Hi, there, Dear Reader. It’s late morning/early afternoon here in Lithia, Florida on Thursday, February 17, 2022. It is a balmy “winter” day in the Tampa Bay area. Currently, the temperature is 79˚F (26˚C) under mostly cloudy skies. With humidity at 75% and the wind blowing from the east-southeast at 13 MPH (21 KM/H), the feels-like temperature is 77˚F (25˚C). Today’s forecast calls for mostly sunny skies and a high of 89˚F (32˚C). Tonight, skies will be mostly clear. The low will be 66˚F (19˚C).

As you can see, we are in a typical Florida warming trend. One day it can be as chilly as, say, Sevilla (Spain) in late autumn, the next can be downright summer-like. These climatic “mood swings” were often topics of conversation with my late mother during her last years, especially when dementia ate away at her memory and sense of place.
See, before my mother’s health took a rather nasty downturn in 2010 – Mom had been slowly declining since 2005, but after the spring of 2010 she suffered from many issues after undergoing emergency surgery to repair her spine – she understood Florida’s weather patterns well. After all, she had lived in the Sunshine State for over 50 years, even taking into account the six-year period when we lived in the colder, higher Andean climate of Bogota, Colombia.

My mom loved to work on her garden, so before her last health crisis she was acutely aware of our fickle, ever-changing weather patterns. She had to be – she was the one who put the special fertilizer for our lychee tree in the backyard[1] and putter about the backyard, rearranging the potted plants, pruning away the dead leaves, or simply watering the plants with the garden hose. She enjoyed doing some of the gardening tasks she could still do in her late seventies and early eighties; what she could not do herself she left for our landscape guy, a Mexican named Calixto – to handle.

Even in the early stages of her being confined to a hospital-style bed in what had been the guest bedroom, Mom’s awareness of the passage of time and the oddities of Florida’s subtropical climate was still sharp as ever.
She taught me, for instance, how and when to put the special fertilizer for fruit trees around the base of the aboveground roots; it had to be applied in the early morning before the sun was too high up in the sky and therefore too hot. You also had to water the tree right away, applying enough water to wet the soil and the yellow-white fertilizer pellets, but not so much that the fertilizer would be washed away during the process.
There were more directions regarding the fertilization of the lychee tree since it did not bear fruit every year. However, I’ve been away from that house for almost six years, so I’ve forgotten most of them.
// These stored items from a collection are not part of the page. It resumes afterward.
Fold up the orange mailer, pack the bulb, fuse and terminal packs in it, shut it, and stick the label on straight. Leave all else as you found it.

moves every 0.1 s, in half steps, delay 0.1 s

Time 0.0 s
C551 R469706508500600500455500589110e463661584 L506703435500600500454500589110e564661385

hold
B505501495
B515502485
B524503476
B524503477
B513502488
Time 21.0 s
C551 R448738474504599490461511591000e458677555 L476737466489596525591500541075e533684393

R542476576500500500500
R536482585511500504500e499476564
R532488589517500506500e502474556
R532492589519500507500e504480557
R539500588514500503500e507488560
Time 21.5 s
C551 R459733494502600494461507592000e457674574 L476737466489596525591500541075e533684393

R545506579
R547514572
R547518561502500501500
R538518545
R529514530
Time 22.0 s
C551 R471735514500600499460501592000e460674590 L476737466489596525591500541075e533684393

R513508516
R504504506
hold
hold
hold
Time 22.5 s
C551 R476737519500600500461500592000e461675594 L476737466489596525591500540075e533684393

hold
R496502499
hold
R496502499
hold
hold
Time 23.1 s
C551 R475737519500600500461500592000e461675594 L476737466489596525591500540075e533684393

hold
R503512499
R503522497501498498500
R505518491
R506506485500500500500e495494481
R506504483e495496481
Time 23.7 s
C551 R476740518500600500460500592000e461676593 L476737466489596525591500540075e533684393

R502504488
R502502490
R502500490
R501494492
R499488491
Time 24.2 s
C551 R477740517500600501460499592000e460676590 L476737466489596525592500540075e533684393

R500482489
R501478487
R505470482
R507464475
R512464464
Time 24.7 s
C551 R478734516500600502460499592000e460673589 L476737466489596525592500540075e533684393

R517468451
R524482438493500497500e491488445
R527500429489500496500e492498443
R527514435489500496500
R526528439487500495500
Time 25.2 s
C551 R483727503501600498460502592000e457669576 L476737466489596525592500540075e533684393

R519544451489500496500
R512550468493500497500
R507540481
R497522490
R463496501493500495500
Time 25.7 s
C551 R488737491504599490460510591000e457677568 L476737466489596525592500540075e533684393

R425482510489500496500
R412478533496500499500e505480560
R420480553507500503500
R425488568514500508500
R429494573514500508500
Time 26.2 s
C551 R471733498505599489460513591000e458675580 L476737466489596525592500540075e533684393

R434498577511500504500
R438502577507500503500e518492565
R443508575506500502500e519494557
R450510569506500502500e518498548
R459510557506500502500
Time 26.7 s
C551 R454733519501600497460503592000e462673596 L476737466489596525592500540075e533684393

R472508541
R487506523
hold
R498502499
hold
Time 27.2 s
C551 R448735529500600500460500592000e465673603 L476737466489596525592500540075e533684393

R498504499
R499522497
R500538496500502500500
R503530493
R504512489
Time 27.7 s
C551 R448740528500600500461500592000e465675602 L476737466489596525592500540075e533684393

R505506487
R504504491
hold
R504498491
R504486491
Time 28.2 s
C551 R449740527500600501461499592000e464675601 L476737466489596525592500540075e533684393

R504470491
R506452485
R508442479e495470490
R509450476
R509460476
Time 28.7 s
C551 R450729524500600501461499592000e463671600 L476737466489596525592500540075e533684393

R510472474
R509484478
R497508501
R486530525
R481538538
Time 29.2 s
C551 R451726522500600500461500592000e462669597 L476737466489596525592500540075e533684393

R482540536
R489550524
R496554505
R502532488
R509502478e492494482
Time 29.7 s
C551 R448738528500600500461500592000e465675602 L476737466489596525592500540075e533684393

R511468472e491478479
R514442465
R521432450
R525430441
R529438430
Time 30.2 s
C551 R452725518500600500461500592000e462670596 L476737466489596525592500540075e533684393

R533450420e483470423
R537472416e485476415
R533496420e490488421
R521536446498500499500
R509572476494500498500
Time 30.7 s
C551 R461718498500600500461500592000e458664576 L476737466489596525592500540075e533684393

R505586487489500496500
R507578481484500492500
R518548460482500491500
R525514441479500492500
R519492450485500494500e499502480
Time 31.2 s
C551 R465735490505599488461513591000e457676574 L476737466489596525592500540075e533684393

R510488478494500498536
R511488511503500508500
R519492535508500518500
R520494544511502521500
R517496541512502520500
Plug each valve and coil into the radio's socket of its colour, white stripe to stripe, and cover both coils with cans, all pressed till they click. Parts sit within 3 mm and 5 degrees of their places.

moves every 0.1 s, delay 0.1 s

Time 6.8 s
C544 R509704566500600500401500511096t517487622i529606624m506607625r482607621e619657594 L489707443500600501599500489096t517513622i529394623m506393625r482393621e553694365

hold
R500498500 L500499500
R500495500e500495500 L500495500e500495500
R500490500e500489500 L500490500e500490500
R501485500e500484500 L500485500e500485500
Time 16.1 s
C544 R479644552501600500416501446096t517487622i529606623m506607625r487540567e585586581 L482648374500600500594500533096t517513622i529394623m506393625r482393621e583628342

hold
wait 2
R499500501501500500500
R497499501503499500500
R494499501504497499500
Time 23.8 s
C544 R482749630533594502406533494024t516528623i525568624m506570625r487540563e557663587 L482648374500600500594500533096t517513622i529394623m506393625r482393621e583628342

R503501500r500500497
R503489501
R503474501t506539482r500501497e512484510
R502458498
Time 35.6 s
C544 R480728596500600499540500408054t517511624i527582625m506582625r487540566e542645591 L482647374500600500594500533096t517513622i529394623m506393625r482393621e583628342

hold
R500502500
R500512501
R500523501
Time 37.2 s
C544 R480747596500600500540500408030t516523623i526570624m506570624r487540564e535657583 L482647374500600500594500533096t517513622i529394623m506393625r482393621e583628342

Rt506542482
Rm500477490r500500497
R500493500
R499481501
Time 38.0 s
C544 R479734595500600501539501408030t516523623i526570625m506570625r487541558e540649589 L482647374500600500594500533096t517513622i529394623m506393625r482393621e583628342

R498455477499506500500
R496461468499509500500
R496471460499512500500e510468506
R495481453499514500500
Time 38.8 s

However, with the passage of time and the progression of Mom’s dementia, her awareness of the seasons and Florida weather patterns gradually faded away.
I distinctly remember that around this time in 2015 – five months before she died – we had a heat wave that coincided with issues with the air conditioner. Her sickroom – which for a while after her death became my writing room/library – faced due west, and in the afternoons during that week when temperatures reached the high 80s and low 90s, Mom swore that it was high summer rather than mid-winter in South Florida.
I miss my mom. Terribly. But I don’t miss the last seven months of her life, which were full of sadness, fear, bitter bickering between my half-sister and me, and especially the awareness that my mom, who had once been a lively, intelligent, and highly active woman, was slowly but surely slipping away from us.
I apologize, Dear Reader, for not writing something less angsty. I had planned to do a Star Wars The Black Series action figure review. Unfortunately, there are certain things – songs that I’ll hear, say, or even environmental changes – such as warm days in February – that trigger unhappy memories.
Maybe tomorrow I’ll write that action figure review,
[1] I was told that the new owner had to have the lychee tree removed because its root system was playing havoc with the underground pipes beneath the patio floor. If by some miracle my half-sister and I could have harmoniously co-owned the house, like our mother originally planned, or if I had somehow been able to afford the expensive renovations and repairs that the townhouse needed, I still would have had to remove the tree. I’m glad that we don’t go to Miami and visit; the new owner happens to be one of The Caregiver’s nieces, so if we were going frequently to South Florida to attend South Miami High alumni functions like we were doing between 2016 and 2018, it’s not unrealistic to speculate that I’d see my old house at some point in a trip down Miami way.